One of the challenges in addressing osteosarcoma is that it has “a hopelessly complex genome and there’s not one genetic pattern,” Sweet-Cordero said. “It’s often described as a snowflake because every case is unique.” As a result, it’s hard to know what SCNAs are the drivers of the disease. 
 
To get a clearer view of the breadth of SCNA in osteosarcoma, the UCSF team sequenced the whole genome and RNA of multiple tumors at different stages of disease and combined that information with public data on other sequenced tumors, he said. 
 
UCSF Cancer News

Genomic analysis of osteosarcoma (OS) and identification of recurrent SCNAs in primary tumors. Image courtesy Sweet-Cordero Lab, UCSF.

 
The UCSF team chose to focus on genes previously identified in public data as clinically actionable, meaning a drug was available to target it. Researchers used the presence of the SCNA in these driver genes to divide the cancer into subgroups. In cases with SCNA in multiple genes, they grouped the cancer based on the gene that was amplified the most.
 
Another major hurdle to developing new and improved therapies for osteosarcoma is the lack of reliable disease models. The team overcame this issue by creating xenograft mouse models using tissue originating from initial biopsies, post chemotherapy resections and metastasis, representing the full spectrum of the disease and its diversity. Testing verified the models had the same SCNA and gene amplification as the original patient-derived tissue samples.
 
The team identified potential therapeutic targets in the models by focusing on the SCNAs found in the same list of relevant driver genes that were used to break the samples into subsets. The team then identified the individual drugs that offered the most promise and treated each subset with one drug, rather than combination therapy commonly used with patients, to observe the target-specific effect of each drug.   Some of the drugs were FDA approved, and others were tool compounds being used in the lab or tested in Phase 1 clinical trials, Sweet-Cordero said. 
 
Each subset demonstrated statistically significant tumor reduction. However, it is important to note that no single drug was universally beneficial to all samples, highlighting the importance for matched, targeted therapies based on SCNA.
 
The results indicate that although osteosarcoma is highly heterogeneous, targeting SCNAs represents a potentially novel avenue to define patient-specific therapies for the disease.

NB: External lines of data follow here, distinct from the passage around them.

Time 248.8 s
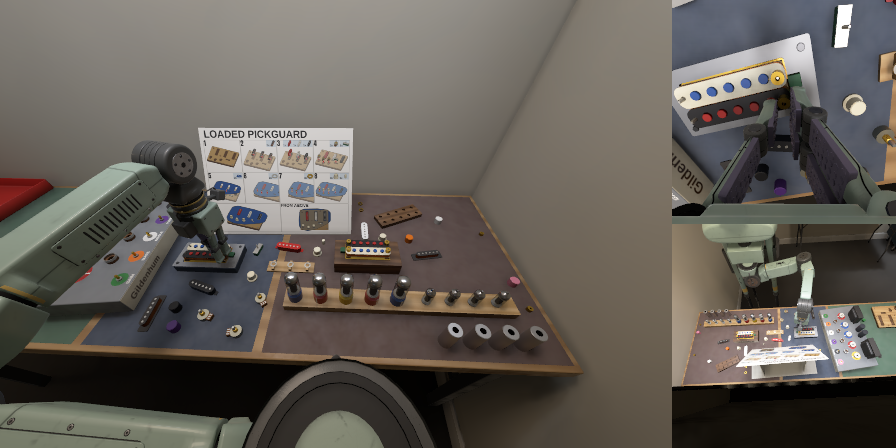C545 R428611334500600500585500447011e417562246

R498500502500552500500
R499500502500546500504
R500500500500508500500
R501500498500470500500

It also highlights how genome sequencing could help identify biomarkers that can be used to stratify patients into different groups for treatment with different drug combinations. 
 
“By focusing on potentially actionable genes, we were able to reduce the complexity of the genomic landscape of osteosarcoma to identify alternations most likely to be of direct clinical relevance,” Sweet-Cordero wrote. “We expect that the next stage to advance genome-informed therapy will be the rational design of combination therapies, potentially with multiple targeted agents or a single targeted agent in concert with cytotoxic chemotherapy.”